Positive Predictive Value

Overview

The Positive Predictive Value (PPV), also known as Precision, is a metric used to evaluate the performance of a classification model in terms of the proportion of positive predictions that are correct. It measures the model's ability to correctly identify positive instances.

Formula

PPV = P(actual = + | prediction = +) = TP/(TP + FP)

Source

Where:

  • TP (True Positives): The number of positive instances correctly predicted by the model
  • FP (False Positives): The number of negative instances incorrectly predicted as positive by the model

Usage

Manually

ppv_priv, ppv_unpriv = positive_predicted_value(df, protected_attribute, privileged_group, labels, positive_label, y_true)

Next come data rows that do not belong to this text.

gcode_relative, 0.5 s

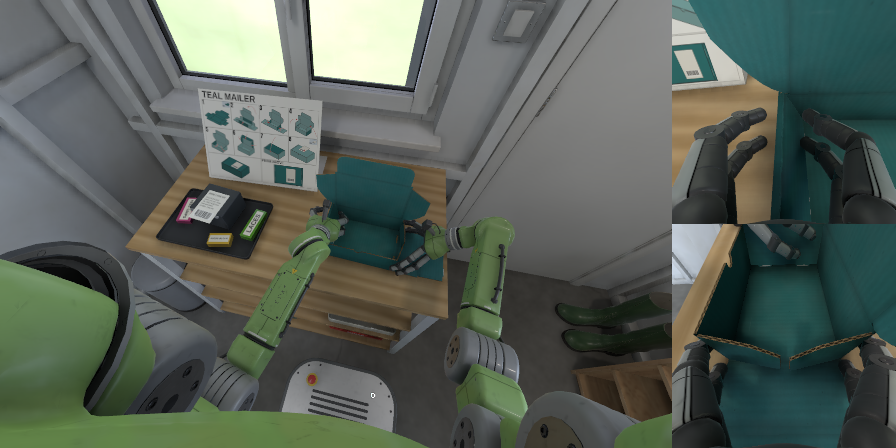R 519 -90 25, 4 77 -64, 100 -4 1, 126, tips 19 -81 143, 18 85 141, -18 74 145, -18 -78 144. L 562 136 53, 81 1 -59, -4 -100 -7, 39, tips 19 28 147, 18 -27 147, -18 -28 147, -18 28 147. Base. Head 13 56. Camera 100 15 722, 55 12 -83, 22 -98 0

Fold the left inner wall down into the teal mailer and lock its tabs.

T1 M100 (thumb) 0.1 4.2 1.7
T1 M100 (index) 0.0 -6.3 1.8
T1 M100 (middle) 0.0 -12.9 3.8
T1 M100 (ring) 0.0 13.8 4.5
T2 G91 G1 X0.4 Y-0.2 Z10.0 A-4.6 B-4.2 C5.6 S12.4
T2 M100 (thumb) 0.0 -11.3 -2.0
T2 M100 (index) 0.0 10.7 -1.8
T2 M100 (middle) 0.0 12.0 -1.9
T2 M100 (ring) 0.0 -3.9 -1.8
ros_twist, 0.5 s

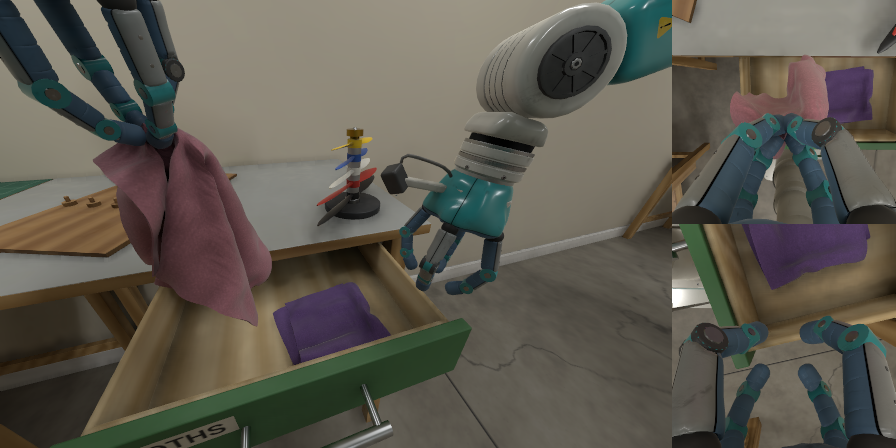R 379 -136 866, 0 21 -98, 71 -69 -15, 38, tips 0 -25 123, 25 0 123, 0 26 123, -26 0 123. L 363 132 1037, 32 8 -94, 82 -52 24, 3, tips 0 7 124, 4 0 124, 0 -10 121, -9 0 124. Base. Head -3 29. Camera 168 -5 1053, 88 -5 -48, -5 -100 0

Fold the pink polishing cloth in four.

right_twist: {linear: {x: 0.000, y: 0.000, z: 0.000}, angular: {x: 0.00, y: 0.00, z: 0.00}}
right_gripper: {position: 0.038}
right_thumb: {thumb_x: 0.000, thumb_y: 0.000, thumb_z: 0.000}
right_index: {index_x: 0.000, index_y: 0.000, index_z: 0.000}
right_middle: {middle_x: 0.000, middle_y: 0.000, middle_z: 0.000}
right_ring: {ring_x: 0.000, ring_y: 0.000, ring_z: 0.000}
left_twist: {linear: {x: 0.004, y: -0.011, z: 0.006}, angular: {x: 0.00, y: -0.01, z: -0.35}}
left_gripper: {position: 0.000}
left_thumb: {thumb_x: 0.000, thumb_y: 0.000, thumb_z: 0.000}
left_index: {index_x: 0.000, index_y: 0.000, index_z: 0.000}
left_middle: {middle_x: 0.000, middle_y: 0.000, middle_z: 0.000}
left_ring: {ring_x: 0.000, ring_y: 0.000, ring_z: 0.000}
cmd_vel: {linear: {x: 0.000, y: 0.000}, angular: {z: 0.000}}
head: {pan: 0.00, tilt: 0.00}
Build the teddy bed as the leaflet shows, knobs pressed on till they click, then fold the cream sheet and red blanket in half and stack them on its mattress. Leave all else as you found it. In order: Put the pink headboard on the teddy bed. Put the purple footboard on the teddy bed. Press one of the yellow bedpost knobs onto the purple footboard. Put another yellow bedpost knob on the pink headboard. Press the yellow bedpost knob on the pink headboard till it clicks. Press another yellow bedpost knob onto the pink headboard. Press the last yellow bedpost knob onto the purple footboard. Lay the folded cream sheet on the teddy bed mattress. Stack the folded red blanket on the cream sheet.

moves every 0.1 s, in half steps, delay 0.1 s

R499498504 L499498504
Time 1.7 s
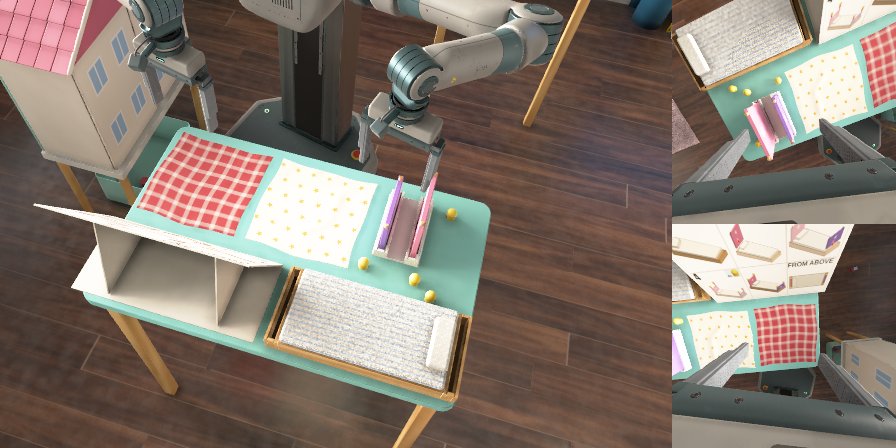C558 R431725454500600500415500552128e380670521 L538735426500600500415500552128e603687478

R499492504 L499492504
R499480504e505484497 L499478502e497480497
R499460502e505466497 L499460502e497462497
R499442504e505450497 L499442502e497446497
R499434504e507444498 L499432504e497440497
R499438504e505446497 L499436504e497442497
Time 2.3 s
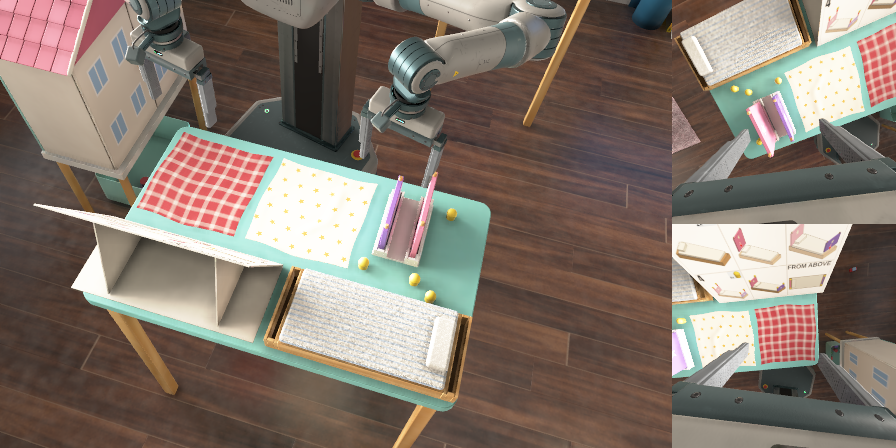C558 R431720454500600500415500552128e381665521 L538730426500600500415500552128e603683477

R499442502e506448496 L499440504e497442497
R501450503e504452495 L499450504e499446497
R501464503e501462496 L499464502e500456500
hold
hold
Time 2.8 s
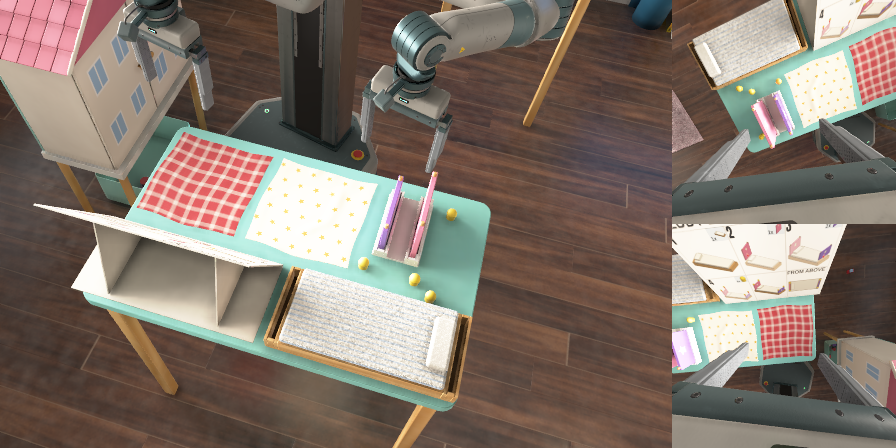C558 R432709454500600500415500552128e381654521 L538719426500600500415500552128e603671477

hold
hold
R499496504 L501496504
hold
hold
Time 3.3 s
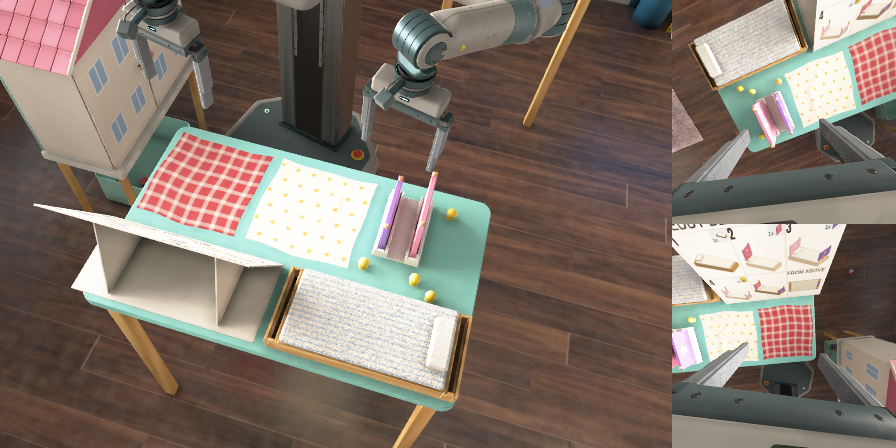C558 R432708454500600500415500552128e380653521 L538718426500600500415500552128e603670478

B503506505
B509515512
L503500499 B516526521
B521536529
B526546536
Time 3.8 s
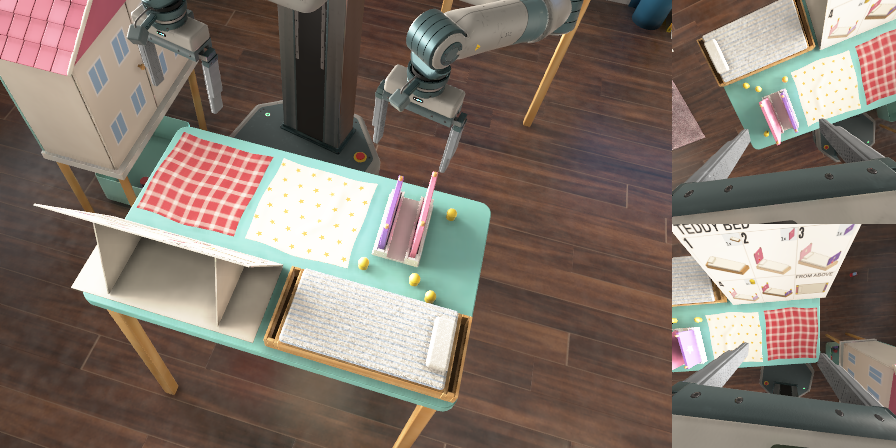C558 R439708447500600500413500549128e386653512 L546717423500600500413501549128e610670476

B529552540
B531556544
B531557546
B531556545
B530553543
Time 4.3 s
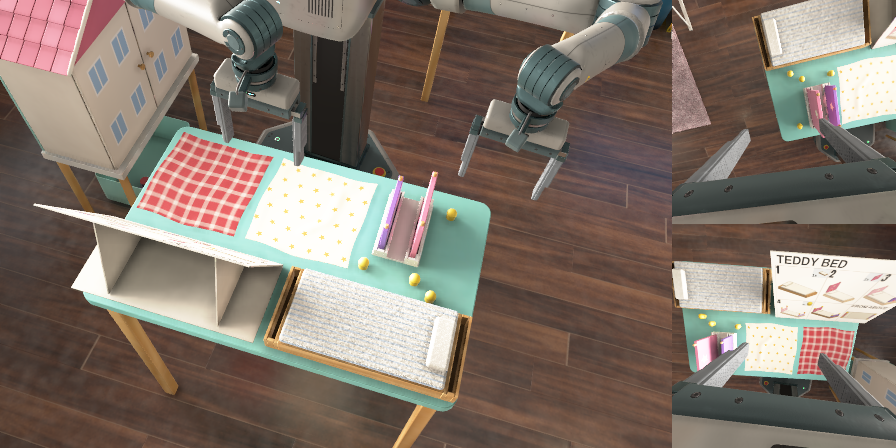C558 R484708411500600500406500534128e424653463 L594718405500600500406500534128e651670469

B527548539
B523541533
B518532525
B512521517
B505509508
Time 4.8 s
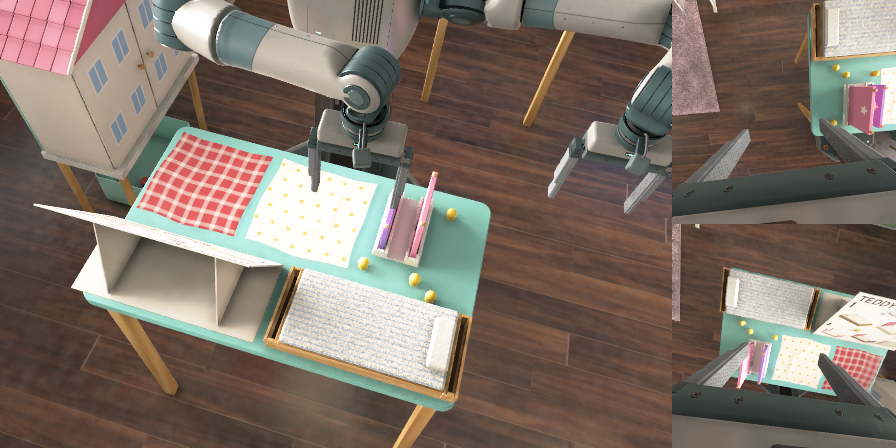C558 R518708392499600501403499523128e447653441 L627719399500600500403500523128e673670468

print("Positive Predicted Value for privileged group:", ppv_priv)
print("Positive Predicted Value for unprivileged group:", ppv_unpriv)

Using Fairness Object

ppp_priv, ppv_unpriv = (fo.compute(positive_predicted_value))

Results

Positive Predicted Value for privileged group: 0.399999999992 
Positive Predicted Value for unprivileged group: 0.399999999992

These results are obtained by using the input data given in the Create Example Data page under Getting Started

Interpretation

A higher PPV value indicates that the model has a higher proportion of correct positive predictions, which is desirable. A PPV of 1.0 indicates that all positive predictions made by the model are correct.